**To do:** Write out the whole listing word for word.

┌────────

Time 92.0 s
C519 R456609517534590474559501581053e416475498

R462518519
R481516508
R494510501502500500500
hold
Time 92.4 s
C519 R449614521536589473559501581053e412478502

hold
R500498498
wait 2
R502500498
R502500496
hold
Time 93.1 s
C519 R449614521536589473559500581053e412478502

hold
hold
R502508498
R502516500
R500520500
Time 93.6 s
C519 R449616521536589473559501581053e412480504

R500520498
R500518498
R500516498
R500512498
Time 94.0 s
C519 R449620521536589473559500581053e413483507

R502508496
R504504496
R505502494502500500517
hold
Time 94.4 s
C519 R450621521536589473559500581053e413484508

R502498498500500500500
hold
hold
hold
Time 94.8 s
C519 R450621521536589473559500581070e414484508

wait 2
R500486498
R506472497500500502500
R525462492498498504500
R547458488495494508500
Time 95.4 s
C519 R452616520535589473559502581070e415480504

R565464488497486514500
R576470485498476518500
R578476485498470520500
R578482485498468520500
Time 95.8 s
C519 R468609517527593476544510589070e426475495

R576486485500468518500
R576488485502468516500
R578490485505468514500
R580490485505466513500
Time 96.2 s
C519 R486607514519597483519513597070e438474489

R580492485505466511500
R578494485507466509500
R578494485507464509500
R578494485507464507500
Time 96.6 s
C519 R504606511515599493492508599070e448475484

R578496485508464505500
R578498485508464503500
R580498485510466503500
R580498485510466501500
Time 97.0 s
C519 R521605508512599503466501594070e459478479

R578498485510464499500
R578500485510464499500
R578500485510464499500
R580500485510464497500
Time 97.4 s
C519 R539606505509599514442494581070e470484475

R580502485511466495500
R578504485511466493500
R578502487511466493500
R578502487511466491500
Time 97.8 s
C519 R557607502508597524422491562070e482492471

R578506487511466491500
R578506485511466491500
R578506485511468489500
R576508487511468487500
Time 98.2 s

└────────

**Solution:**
Time 92.0 s
C519 R456609517534590474559501581053e416475498

R462518519
R481516508
R494510501502500500500
hold
Time 92.4 s
C519 R449614521536589473559501581053e412478502

hold
R500498498
wait 2
R502500498
R502500496
hold
Time 93.1 s
C519 R449614521536589473559500581053e412478502

hold
hold
R502508498
R502516500
R500520500
Time 93.6 s
C519 R449616521536589473559501581053e412480504

R500520498
R500518498
R500516498
R500512498
Time 94.0 s
C519 R449620521536589473559500581053e413483507

R502508496
R504504496
R505502494502500500517
hold
Time 94.4 s
C519 R450621521536589473559500581053e413484508

R502498498500500500500
hold
hold
hold
Time 94.8 s
C519 R450621521536589473559500581070e414484508

wait 2
R500486498
R506472497500500502500
R525462492498498504500
R547458488495494508500
Time 95.4 s
C519 R452616520535589473559502581070e415480504

R565464488497486514500
R576470485498476518500
R578476485498470520500
R578482485498468520500
Time 95.8 s
C519 R468609517527593476544510589070e426475495

R576486485500468518500
R576488485502468516500
R578490485505468514500
R580490485505466513500
Time 96.2 s
C519 R486607514519597483519513597070e438474489

R580492485505466511500
R578494485507466509500
R578494485507464509500
R578494485507464507500
Time 96.6 s
C519 R504606511515599493492508599070e448475484

R578496485508464505500
R578498485508464503500
R580498485510466503500
R580498485510466501500
Time 97.0 s
C519 R521605508512599503466501594070e459478479

R578498485510464499500
R578500485510464499500
R578500485510464499500
R580500485510464497500
Time 97.4 s
C519 R539606505509599514442494581070e470484475

R580502485511466495500
R578504485511466493500
R578502487511466493500
R578502487511466491500
Time 97.8 s
C519 R557607502508597524422491562070e482492471

R578506487511466491500
R578506485511466491500
R578506485511468489500
R576508487511468487500
Time 98.2 s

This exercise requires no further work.